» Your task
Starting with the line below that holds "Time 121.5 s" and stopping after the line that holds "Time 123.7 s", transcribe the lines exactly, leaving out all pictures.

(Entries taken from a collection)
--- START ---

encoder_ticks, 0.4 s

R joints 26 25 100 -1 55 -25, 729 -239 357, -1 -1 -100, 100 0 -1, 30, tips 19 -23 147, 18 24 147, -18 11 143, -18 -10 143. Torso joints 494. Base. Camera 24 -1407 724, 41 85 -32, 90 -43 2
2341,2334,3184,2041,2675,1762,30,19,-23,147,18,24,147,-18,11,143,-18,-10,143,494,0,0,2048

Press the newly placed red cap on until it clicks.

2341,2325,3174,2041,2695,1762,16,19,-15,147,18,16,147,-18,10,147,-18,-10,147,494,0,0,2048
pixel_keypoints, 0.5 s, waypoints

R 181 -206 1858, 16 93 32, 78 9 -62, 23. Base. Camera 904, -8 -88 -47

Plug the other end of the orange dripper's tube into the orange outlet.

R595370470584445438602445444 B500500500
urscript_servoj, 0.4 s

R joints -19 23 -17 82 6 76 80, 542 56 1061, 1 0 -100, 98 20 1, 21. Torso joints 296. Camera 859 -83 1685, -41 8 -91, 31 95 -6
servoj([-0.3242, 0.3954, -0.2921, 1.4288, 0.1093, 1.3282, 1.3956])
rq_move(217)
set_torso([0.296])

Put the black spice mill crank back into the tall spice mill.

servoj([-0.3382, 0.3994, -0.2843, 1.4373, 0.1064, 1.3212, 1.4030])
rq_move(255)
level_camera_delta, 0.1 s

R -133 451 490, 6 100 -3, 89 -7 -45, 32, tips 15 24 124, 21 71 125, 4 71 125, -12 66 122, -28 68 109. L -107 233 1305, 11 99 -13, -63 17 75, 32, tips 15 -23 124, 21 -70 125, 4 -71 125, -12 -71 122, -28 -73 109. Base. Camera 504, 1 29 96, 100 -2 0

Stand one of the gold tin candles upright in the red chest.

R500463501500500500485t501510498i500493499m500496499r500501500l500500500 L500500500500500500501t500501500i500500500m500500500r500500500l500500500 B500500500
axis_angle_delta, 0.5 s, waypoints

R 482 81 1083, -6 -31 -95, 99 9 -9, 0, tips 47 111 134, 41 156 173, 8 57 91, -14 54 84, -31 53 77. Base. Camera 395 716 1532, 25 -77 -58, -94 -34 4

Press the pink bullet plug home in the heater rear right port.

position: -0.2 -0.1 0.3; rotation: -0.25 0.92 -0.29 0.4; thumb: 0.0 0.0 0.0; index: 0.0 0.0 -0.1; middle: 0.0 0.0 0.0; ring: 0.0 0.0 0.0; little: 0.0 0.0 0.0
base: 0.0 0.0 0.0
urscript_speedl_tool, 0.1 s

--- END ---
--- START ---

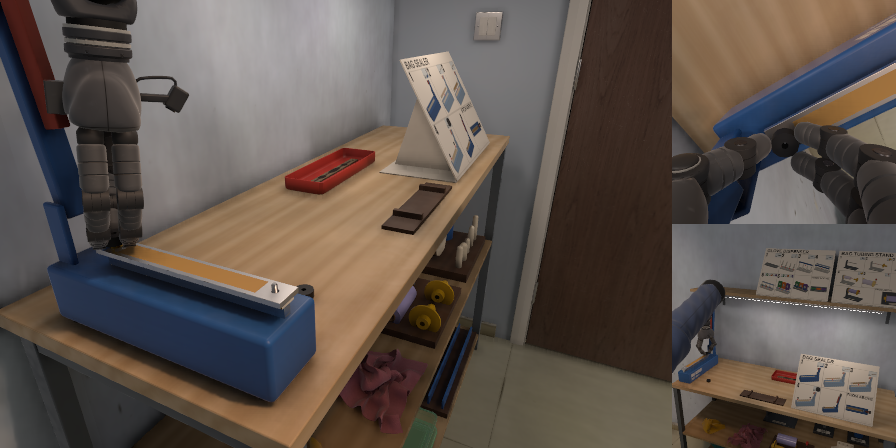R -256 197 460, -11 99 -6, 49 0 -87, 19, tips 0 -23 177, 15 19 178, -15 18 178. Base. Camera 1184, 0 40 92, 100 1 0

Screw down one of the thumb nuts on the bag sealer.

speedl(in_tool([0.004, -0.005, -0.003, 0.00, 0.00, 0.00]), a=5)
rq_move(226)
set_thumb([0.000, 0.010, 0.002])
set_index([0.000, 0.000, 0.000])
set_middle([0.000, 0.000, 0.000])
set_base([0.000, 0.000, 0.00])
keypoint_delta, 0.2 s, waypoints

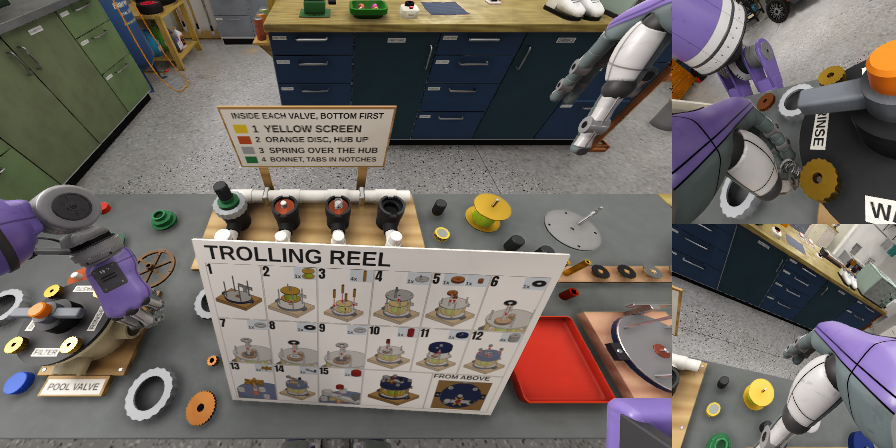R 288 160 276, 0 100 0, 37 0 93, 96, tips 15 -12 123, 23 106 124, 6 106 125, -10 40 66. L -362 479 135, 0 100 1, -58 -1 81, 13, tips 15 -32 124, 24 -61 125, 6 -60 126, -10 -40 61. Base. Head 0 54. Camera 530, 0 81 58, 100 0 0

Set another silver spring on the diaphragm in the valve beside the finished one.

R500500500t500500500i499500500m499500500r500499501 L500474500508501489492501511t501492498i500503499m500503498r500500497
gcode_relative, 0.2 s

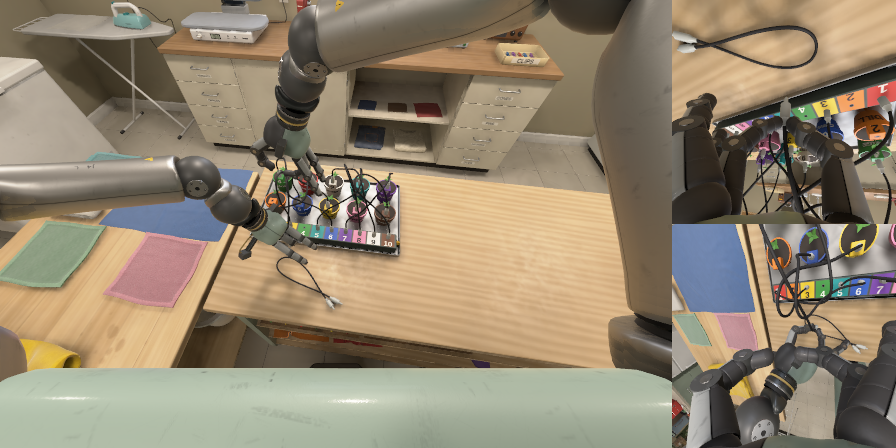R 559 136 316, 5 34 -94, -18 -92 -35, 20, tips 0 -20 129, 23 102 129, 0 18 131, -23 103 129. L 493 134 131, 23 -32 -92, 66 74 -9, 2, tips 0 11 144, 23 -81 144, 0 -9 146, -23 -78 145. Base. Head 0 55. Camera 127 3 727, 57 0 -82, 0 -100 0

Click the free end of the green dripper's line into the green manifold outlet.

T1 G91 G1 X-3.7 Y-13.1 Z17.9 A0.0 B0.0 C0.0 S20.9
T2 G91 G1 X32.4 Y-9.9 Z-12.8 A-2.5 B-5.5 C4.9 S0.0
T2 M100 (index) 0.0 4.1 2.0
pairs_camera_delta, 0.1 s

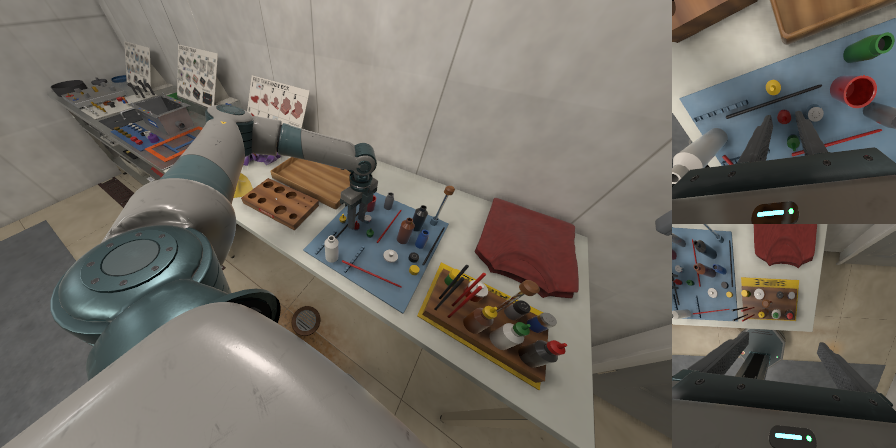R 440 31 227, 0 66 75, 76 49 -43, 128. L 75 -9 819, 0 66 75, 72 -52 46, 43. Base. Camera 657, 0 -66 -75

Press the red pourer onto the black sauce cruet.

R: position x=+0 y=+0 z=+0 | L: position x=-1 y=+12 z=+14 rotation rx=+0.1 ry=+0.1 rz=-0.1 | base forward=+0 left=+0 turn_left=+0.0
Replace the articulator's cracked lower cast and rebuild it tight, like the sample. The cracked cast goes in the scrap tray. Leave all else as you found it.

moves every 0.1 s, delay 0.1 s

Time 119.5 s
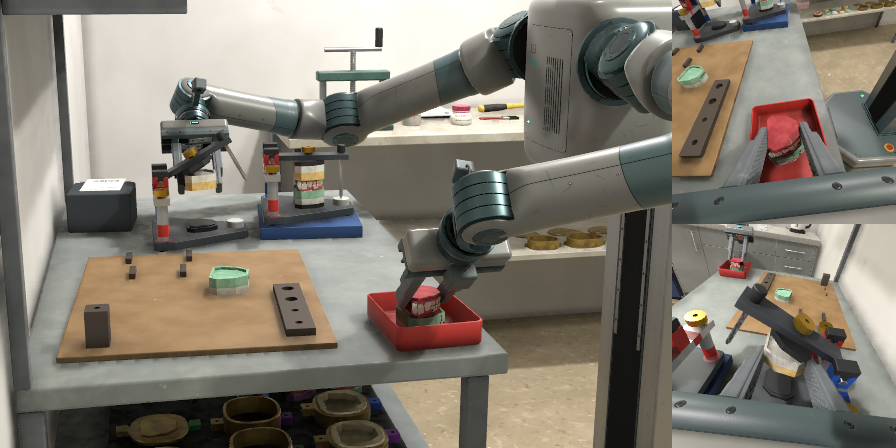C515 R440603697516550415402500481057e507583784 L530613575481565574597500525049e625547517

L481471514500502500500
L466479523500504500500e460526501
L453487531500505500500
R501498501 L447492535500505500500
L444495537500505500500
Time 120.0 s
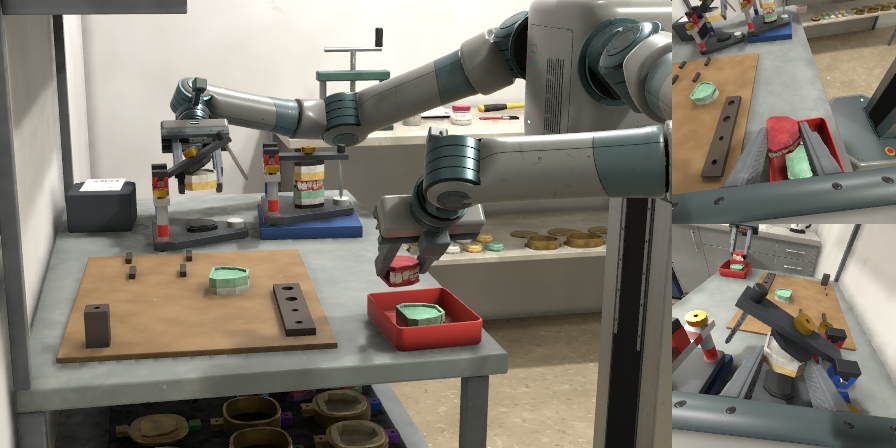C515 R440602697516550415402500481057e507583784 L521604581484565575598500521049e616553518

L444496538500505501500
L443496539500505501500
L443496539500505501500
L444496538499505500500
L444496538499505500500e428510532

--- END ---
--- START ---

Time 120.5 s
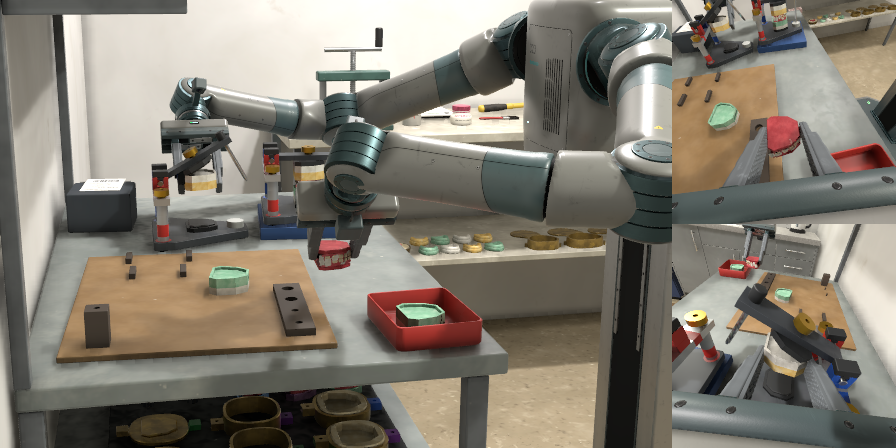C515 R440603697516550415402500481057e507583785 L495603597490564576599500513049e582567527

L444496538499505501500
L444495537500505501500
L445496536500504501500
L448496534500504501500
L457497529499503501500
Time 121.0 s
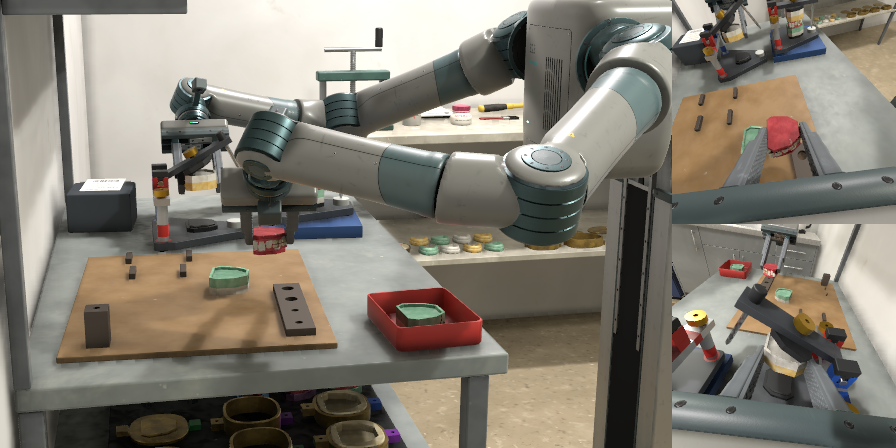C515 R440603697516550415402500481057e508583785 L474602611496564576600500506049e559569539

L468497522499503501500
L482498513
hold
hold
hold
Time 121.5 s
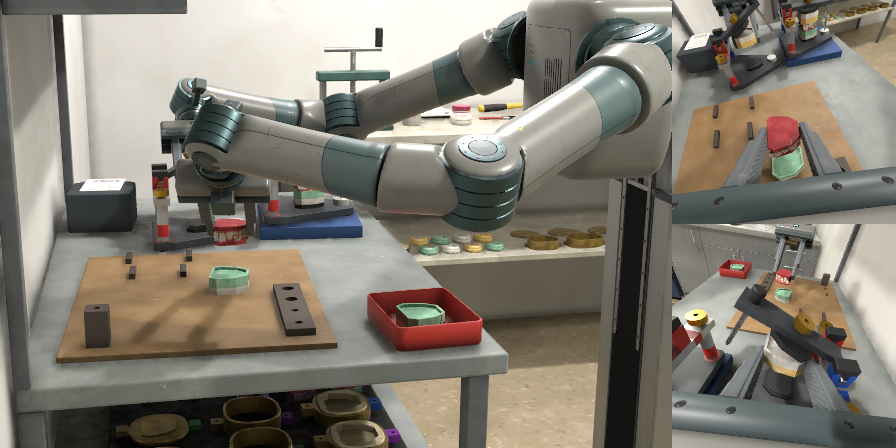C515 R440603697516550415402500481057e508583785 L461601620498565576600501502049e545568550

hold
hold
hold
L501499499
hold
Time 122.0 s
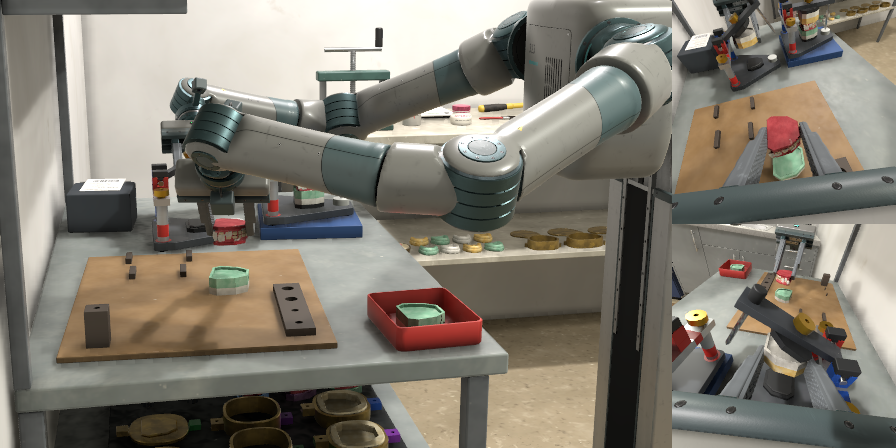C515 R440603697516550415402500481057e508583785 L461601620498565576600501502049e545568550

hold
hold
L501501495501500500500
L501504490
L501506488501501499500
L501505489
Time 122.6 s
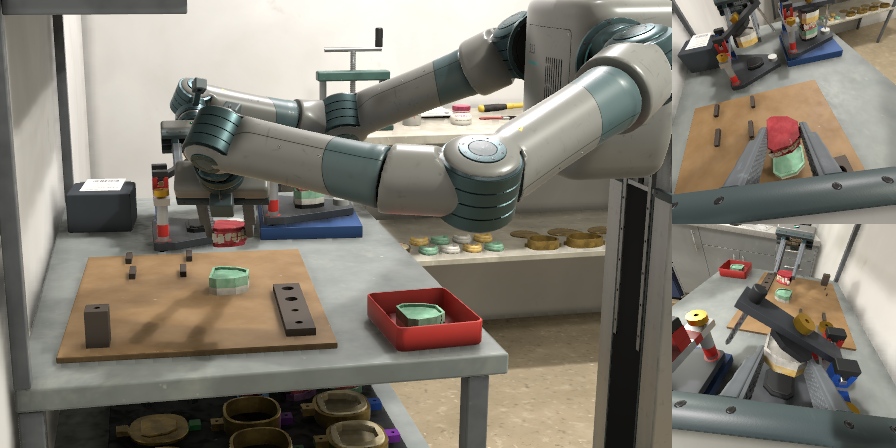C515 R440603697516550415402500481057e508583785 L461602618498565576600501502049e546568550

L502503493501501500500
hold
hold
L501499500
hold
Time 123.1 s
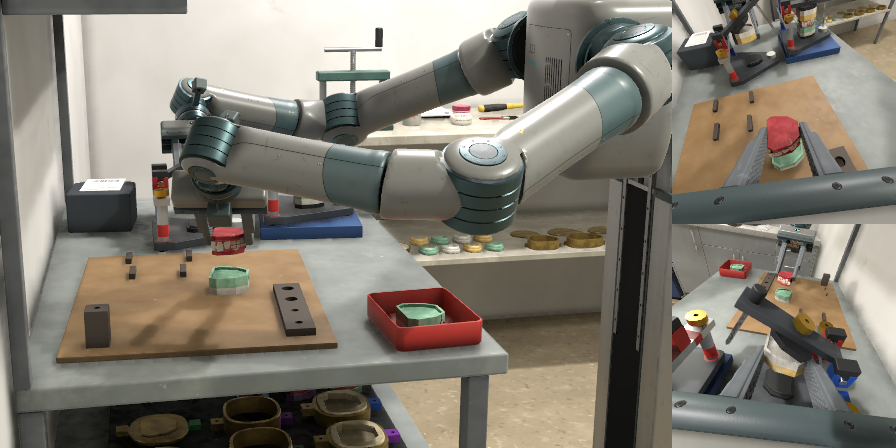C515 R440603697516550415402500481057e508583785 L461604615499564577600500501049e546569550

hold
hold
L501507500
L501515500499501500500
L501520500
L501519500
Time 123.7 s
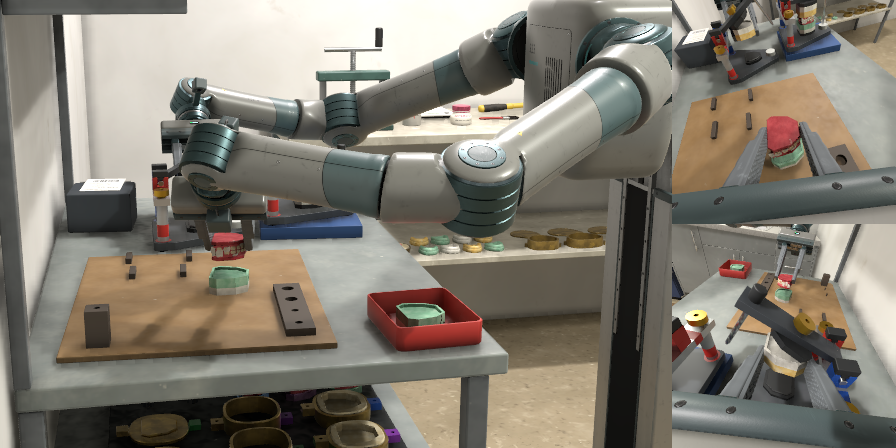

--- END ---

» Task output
Time 121.5 s
C515 R440603697516550415402500481057e508583785 L461601620498565576600501502049e545568550

hold
hold
hold
L501499499
hold
Time 122.0 s
C515 R440603697516550415402500481057e508583785 L461601620498565576600501502049e545568550

hold
hold
L501501495501500500500
L501504490
L501506488501501499500
L501505489
Time 122.6 s
C515 R440603697516550415402500481057e508583785 L461602618498565576600501502049e546568550

L502503493501501500500
hold
hold
L501499500
hold
Time 123.1 s
C515 R440603697516550415402500481057e508583785 L461604615499564577600500501049e546569550

hold
hold
L501507500
L501515500499501500500
L501520500
L501519500
Time 123.7 s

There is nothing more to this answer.